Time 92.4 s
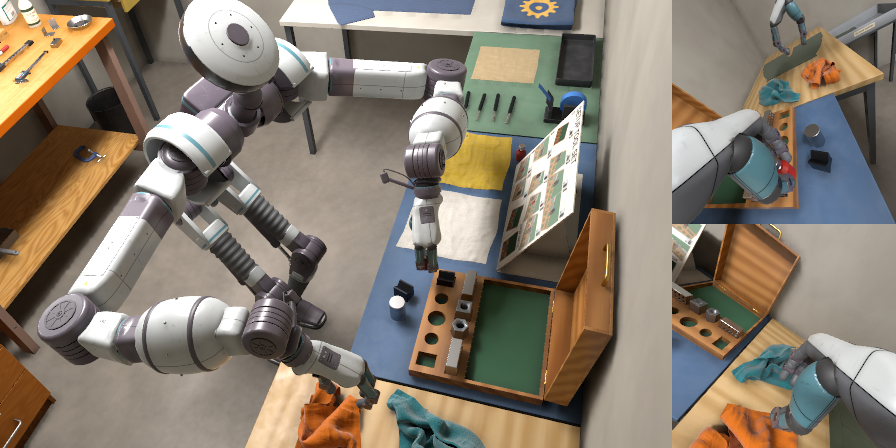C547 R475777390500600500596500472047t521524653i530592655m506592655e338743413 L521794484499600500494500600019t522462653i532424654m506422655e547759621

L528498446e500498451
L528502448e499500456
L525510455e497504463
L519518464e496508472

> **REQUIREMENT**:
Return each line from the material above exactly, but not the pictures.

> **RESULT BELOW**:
Time 92.4 s
C547 R475777390500600500596500472047t521524653i530592655m506592655e338743413 L521794484499600500494500600019t522462653i532424654m506422655e547759621

L528498446e500498451
L528502448e499500456
L525510455e497504463
L519518464e496508472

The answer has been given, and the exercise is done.